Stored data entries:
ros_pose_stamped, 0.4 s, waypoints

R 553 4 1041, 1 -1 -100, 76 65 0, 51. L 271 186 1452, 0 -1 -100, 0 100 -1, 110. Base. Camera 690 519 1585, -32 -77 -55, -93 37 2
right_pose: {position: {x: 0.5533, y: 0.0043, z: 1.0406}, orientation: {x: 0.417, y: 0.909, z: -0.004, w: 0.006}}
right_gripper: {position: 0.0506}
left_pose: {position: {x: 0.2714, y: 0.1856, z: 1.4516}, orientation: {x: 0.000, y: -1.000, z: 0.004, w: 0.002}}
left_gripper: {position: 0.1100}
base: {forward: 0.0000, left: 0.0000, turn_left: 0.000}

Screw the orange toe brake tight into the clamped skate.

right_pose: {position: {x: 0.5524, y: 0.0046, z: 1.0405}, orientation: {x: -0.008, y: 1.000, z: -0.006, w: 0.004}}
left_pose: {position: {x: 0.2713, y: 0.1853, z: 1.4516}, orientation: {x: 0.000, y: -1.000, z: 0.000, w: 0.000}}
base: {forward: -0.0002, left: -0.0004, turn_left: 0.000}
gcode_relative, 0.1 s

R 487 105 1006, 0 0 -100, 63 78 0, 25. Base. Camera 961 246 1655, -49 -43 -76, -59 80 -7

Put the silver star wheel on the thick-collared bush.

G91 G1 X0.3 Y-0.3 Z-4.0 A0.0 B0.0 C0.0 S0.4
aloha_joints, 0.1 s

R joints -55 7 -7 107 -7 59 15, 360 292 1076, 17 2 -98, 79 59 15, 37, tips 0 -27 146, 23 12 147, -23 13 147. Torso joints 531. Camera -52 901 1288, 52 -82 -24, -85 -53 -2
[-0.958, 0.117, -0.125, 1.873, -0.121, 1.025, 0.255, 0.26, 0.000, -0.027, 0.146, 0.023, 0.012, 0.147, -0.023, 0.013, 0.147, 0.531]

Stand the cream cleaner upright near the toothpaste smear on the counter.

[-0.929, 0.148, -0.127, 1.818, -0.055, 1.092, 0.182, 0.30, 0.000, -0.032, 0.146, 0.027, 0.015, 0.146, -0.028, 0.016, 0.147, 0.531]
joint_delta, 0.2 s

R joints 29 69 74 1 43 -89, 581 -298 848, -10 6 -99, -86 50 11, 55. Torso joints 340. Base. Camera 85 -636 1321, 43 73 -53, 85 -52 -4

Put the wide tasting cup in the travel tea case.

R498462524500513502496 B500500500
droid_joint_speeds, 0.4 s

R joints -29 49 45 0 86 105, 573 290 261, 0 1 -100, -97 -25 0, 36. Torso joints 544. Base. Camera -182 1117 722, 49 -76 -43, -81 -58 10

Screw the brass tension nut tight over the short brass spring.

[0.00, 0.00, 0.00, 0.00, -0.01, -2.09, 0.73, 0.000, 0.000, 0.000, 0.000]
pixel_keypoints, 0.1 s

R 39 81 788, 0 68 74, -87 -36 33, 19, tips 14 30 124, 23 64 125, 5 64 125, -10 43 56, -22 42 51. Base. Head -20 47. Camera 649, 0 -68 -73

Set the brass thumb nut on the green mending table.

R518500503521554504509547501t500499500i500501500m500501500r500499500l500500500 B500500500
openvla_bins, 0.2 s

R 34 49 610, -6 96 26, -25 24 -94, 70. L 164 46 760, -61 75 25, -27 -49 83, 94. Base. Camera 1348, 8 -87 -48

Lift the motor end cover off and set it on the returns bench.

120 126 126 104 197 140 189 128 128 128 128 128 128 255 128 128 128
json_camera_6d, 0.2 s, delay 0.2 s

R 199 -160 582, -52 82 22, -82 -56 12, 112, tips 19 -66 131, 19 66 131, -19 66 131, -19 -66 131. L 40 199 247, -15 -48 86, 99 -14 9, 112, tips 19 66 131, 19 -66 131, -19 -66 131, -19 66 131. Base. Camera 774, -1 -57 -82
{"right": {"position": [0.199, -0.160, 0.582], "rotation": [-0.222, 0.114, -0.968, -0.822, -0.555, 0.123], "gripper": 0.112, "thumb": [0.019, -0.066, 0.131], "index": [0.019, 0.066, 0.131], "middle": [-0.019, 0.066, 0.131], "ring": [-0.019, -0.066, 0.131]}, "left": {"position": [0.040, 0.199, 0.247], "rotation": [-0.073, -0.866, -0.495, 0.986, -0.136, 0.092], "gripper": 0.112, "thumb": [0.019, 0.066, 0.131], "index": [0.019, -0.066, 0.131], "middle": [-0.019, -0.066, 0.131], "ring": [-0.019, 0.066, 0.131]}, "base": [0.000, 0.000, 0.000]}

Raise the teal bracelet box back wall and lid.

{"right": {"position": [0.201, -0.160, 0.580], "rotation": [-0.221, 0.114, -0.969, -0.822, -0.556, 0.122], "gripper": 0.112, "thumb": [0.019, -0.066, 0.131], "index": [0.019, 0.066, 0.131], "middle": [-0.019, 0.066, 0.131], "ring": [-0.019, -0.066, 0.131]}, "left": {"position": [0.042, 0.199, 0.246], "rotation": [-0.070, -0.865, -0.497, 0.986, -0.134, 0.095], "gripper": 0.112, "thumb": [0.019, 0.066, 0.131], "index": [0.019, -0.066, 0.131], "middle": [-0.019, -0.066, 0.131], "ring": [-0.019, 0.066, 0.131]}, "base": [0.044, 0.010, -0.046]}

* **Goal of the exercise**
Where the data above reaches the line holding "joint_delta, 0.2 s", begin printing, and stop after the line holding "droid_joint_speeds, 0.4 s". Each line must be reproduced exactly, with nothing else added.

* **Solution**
joint_delta, 0.2 s

R joints 29 69 74 1 43 -89, 581 -298 848, -10 6 -99, -86 50 11, 55. Torso joints 340. Base. Camera 85 -636 1321, 43 73 -53, 85 -52 -4

Put the wide tasting cup in the travel tea case.

R498462524500513502496 B500500500
droid_joint_speeds, 0.4 s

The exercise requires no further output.